В ходе каждого рейда большая работа проводится с несовершеннолетними, освобожденными из воспитательных учреждений: регулярно проверяются их жилищно-бытовые условия, поведение в быту и на производстве. Такой контроль, повседневный и требовательный, дисциплинирует подростка, приучает его к неукоснительному соблюдению правил социалистического общежития, честному, добросовестному отношению к выполнению своих обязанностей.
И вообще — чем бы ни занимались члены отрядов и их штаб, подросткам всегда уделяется первоочередное внимание. Не случайно в составе оперативного отряда педагогического института, например, есть специализированная группа, которая занимается только подростками, склонными к правонарушениям, состоящими на учете в детской комнате милиции.
Работа с подростками особенно улучшилась, можно сказать, поднялась на новую, более высокую ступень в ходе объявленного Секретариатом ЦК ВЛКСМ и коллегией МВД СССР еще в начале 1975 года Всесоюзного смотра совместной работы комсомольских организаций и органов внутренних дел по предупреждению правонарушений среди несовершеннолетних, учащейся и работающей молодежи и, в частности, во время проведенных в рамках этого смотра операций «Забота-76» и «Забота-77». Главная цель заключалась не только в том, чтобы усилить воспитательную и профилактическую работу с подростками, склонными к правонарушениям. Ставилась более широкая задача: вовлечь в сферу комсомольского влияния всю молодежь района.

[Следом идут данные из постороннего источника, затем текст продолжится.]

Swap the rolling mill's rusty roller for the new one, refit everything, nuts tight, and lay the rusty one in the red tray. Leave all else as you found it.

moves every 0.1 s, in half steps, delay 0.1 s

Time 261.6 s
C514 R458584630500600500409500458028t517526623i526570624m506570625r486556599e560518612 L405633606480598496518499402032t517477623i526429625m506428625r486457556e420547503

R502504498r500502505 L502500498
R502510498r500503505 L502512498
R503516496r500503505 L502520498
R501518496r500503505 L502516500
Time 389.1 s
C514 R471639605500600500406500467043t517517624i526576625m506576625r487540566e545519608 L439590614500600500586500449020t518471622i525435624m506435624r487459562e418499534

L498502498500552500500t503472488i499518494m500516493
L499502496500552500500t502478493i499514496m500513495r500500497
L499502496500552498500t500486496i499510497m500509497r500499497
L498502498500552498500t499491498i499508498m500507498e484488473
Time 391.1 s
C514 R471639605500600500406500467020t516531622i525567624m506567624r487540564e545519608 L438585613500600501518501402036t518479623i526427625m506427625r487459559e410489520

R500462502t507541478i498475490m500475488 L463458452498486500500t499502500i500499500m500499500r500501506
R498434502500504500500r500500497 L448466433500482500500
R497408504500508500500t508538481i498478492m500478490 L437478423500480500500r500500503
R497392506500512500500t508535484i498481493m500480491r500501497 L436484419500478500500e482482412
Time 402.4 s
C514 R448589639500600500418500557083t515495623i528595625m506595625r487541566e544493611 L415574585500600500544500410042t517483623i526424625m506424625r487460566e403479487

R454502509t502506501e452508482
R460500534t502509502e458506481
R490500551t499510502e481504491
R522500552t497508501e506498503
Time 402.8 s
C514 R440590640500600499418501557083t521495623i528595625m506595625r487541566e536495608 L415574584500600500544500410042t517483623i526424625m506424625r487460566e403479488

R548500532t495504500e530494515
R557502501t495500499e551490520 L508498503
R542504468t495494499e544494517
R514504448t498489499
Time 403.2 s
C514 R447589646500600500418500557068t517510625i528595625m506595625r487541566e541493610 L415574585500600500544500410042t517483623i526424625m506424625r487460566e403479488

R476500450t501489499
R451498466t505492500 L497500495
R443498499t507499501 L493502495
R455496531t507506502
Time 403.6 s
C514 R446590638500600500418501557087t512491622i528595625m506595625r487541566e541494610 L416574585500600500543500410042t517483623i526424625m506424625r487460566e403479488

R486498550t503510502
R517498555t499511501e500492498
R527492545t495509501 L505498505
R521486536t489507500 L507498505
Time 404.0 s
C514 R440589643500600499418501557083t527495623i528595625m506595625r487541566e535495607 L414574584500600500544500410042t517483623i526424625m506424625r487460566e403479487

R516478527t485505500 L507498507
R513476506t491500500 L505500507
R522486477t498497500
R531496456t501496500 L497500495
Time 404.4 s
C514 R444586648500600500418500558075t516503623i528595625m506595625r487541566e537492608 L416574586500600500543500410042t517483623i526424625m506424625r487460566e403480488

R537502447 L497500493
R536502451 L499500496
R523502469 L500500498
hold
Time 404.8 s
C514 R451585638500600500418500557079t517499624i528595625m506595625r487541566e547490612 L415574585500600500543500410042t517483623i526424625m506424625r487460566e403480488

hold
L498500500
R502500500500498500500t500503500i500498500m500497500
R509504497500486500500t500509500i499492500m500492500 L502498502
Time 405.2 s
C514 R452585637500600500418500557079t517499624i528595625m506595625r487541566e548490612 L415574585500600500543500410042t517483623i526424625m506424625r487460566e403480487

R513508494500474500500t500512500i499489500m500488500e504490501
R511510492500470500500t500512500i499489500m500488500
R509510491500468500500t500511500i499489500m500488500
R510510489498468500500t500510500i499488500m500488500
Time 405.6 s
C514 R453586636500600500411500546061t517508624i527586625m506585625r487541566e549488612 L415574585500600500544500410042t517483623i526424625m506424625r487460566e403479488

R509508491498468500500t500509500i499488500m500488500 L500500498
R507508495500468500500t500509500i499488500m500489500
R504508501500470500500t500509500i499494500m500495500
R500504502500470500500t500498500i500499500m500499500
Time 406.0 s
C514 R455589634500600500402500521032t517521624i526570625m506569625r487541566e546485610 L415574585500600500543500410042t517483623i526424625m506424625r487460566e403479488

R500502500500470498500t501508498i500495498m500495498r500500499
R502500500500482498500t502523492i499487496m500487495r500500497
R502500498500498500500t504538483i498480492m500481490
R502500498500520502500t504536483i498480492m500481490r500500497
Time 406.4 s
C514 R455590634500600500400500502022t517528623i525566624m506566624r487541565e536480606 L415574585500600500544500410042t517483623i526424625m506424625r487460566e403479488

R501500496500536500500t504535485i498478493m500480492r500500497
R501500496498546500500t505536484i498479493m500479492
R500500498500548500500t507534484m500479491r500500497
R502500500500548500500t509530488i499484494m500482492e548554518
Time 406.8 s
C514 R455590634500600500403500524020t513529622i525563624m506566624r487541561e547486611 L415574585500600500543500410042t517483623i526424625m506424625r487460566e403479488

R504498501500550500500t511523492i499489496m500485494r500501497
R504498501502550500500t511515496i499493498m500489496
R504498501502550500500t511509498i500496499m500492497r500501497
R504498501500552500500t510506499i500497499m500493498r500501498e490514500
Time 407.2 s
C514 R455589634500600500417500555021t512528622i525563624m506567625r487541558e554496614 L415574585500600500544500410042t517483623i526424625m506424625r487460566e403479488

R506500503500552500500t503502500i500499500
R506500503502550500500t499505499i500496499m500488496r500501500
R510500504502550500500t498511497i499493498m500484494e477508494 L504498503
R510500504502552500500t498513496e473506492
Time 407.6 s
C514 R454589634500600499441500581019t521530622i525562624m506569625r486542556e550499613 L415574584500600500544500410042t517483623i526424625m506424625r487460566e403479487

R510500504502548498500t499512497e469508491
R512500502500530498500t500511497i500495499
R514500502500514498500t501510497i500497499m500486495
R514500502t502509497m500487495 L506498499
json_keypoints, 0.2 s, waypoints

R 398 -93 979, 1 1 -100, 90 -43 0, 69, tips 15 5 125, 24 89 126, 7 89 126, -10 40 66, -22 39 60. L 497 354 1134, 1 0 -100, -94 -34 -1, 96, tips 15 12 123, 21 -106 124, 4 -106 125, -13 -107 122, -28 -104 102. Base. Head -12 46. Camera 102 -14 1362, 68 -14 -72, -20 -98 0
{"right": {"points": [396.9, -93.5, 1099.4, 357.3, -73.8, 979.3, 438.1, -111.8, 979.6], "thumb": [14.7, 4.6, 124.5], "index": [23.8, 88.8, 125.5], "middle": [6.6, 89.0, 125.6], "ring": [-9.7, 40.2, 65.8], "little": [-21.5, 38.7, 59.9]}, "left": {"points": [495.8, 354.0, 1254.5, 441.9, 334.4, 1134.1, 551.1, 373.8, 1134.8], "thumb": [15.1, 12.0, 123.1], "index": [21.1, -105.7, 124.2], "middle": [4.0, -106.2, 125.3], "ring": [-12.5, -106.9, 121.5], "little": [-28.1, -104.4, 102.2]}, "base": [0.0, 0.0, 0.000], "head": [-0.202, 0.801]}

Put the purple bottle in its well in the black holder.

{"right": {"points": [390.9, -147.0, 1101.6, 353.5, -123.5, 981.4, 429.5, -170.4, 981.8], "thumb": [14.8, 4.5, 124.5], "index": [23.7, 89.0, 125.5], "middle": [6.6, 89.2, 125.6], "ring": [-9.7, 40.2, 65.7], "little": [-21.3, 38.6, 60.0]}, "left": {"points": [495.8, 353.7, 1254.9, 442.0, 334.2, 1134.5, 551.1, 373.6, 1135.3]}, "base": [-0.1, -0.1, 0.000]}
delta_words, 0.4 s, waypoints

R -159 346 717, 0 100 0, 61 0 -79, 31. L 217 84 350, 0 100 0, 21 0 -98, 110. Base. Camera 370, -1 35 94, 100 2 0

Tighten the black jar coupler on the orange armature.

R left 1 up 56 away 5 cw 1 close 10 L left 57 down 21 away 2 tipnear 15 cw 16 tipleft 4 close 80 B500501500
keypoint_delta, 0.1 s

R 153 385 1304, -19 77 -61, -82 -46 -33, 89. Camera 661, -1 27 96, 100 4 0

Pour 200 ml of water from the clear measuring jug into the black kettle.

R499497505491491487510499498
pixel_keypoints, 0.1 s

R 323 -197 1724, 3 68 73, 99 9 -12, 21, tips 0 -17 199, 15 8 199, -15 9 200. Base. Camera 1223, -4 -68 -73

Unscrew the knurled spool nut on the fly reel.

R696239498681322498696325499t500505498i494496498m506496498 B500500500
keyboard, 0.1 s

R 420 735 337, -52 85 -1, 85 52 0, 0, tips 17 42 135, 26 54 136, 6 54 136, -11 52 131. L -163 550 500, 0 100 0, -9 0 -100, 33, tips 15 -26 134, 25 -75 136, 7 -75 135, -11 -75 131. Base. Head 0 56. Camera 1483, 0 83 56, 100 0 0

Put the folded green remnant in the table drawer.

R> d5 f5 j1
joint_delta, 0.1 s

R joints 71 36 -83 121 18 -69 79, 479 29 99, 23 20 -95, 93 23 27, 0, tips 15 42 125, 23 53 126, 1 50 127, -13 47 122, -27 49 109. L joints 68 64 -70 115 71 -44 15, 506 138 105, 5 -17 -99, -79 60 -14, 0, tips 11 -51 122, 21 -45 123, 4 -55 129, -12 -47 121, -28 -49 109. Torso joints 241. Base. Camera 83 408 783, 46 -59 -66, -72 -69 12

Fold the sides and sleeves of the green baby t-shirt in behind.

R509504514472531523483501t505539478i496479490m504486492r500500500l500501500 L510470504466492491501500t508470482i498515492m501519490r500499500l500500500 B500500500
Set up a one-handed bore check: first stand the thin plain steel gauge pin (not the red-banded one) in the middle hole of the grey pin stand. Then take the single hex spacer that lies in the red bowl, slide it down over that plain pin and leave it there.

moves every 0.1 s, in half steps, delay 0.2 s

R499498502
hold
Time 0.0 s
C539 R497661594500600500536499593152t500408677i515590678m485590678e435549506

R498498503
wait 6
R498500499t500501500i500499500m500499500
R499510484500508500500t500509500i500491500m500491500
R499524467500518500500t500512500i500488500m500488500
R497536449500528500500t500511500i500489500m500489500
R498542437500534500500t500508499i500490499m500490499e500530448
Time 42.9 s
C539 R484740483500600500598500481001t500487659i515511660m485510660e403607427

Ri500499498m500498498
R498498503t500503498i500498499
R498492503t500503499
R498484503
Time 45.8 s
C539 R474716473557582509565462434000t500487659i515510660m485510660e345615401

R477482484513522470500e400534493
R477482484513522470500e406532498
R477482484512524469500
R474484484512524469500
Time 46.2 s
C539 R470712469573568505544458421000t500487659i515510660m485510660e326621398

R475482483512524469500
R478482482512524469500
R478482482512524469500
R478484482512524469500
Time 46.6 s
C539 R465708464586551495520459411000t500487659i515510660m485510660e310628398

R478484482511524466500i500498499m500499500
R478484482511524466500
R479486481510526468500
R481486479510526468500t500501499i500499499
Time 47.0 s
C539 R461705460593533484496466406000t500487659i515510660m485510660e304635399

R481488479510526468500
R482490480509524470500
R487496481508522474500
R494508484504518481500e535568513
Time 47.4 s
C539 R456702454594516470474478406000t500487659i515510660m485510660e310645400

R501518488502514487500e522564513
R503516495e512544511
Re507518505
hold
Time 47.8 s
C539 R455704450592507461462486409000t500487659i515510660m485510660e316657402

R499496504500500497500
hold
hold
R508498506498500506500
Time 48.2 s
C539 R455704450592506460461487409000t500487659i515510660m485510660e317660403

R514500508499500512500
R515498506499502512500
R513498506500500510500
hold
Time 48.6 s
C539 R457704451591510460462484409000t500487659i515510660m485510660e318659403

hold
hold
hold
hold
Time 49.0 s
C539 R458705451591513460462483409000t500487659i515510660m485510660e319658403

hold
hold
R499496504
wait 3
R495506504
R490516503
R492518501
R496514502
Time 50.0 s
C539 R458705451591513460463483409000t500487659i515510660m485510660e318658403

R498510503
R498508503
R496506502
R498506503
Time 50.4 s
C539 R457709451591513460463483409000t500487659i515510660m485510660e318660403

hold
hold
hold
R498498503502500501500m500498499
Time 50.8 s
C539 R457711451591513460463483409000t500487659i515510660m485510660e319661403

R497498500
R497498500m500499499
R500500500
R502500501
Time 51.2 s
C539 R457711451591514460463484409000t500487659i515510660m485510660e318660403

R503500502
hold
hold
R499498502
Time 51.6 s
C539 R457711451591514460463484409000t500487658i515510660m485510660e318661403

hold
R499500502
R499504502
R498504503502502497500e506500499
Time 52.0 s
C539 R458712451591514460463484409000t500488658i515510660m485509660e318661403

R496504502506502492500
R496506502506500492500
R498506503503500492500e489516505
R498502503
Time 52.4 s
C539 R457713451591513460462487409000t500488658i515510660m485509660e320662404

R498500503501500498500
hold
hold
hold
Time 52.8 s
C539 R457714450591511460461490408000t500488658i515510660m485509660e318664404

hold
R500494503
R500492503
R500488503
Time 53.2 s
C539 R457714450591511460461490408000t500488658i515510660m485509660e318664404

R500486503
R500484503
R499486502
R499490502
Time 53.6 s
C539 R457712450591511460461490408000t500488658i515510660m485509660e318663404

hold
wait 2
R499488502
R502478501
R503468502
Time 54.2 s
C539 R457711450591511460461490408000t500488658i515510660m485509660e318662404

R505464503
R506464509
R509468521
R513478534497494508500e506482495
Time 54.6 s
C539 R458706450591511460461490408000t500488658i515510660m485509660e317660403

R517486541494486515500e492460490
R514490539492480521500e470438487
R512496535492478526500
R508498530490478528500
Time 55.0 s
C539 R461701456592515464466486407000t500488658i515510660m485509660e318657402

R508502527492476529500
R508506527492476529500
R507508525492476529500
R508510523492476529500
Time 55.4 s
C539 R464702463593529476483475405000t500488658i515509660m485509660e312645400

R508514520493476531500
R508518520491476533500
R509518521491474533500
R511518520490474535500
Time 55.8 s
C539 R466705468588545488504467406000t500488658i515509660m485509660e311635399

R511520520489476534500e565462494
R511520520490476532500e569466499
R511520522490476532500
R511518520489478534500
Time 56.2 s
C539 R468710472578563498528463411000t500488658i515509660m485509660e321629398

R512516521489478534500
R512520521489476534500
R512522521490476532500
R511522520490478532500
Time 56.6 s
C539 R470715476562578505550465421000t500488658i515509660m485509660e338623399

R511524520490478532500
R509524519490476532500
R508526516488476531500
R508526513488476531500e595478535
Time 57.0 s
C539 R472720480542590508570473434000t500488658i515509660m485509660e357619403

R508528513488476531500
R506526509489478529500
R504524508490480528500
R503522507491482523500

Для этого летом в районе проводилась спартакиада для детей и подростков, оставшихся отдыхать в городе, В ней приняли участие свыше 130 человек. Еще 300 подростков участвовали в спартакиаде допризывной молодежи. Зимой проводились соревнования на приз клуба «Золотая шайба» среди дворовых и уличных команд по санкам, лыжам и конькам. Для молодежи организованы десятки различных кружков, спортивных секций по месту жительства и учебы. Членами оперативного комсомольского отряда во время операций «Забота-76» и «Забота-77» проверялись все подростки, состоящие на учете в детской комнате милиции. 46 из них были включены в студенческие строительные отряды, 16 отдыхали в военно-спортивном лагере «Сын полка», 75 привлечены к работе в трудовых объединениях школьников, еще 46 — на промышленных предприятиях города.
Работа в оперативных комсомольских отрядах помогла многим его членам найти свое призвание, стать сотрудниками милиции.
…Опускается над Ярославлем вечер. Подробный инструктаж — и члены оперативных комсомольских отрядов расходятся по району. Расходятся, чтобы нести свою нелегкую, но почетную и важную миссию — охранять общественный правопорядок, защищать честь и достоинство советских граждан.